Canadian ice hockey player

Mickey Elick (born March 17, 1974) is a Canadian former professional ice hockey defenceman, most recently for EC Dornbirn in the Austrian National League.

==Playing career==
Born in Calgary, Alberta, Elick was drafted 192nd overall by the New York Rangers in the 1992 NHL entry draft and spent four years at the University of Wisconsin before turning pro in 1996 with the ECHL's Charlotte Checkers.
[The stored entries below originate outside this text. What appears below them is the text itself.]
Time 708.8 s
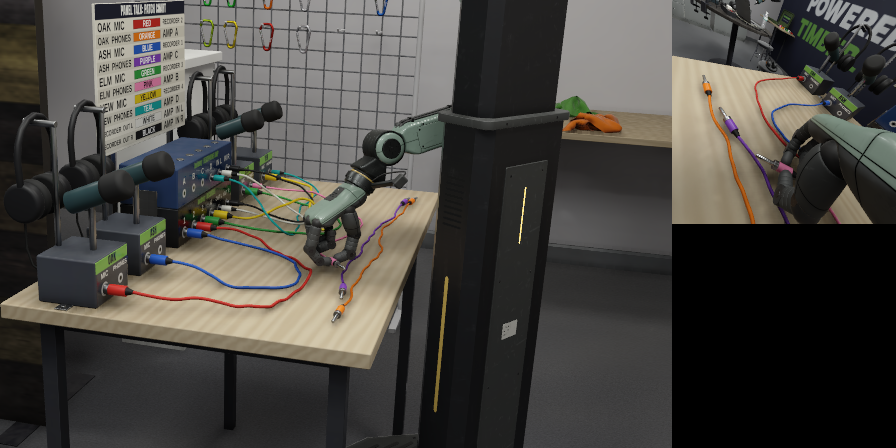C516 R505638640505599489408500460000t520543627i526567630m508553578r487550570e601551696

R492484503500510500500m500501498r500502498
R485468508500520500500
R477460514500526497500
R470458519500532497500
After playing for the Canadian National Team in 1997, Elick spent the 1998–99 season in the American Hockey League with the Saint John Flames and in the International Hockey League with the Grand Rapids Griffins.
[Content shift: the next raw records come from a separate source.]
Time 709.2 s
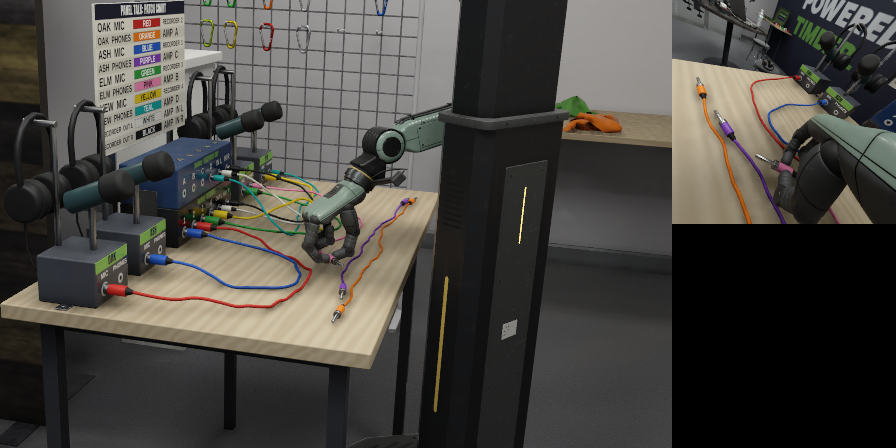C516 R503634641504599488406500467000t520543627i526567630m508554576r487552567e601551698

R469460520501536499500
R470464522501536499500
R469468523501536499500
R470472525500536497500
In 1999, Elick moved to Europe and joined the Krefeld Pinguine of the Deutsche Eishockey Liga in Germany. He went on to play four more seasons in the DEL, playing for Düsseldorfer EG, the Augsburger Panther and the Kölner Haie. In 2004, Elick moved to Austria to play for EHC Black Wings Linz in the EBHL. In 2005, Elick signed for EC VSV.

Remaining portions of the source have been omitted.